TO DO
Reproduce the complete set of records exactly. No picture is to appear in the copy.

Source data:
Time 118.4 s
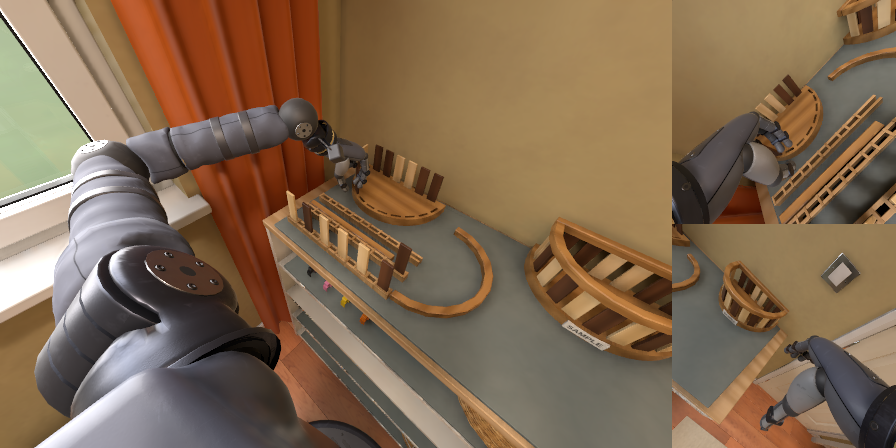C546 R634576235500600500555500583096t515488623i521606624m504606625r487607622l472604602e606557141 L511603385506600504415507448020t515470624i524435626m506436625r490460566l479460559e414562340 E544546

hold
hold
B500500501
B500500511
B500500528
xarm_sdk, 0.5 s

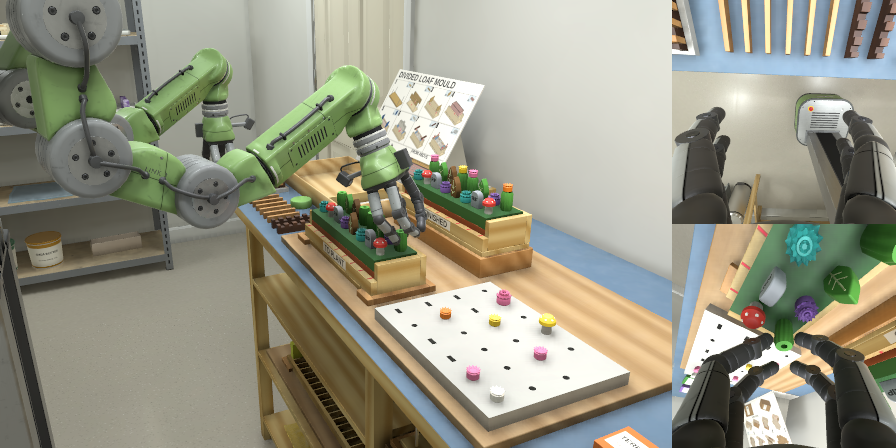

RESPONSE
Time 118.4 s
C546 R634576235500600500555500583096t515488623i521606624m504606625r487607622l472604602e606557141 L511603385506600504415507448020t515470624i524435626m506436625r490460566l479460559e414562340 E544546

hold
hold
B500500501
B500500511
B500500528
xarm_sdk, 0.5 s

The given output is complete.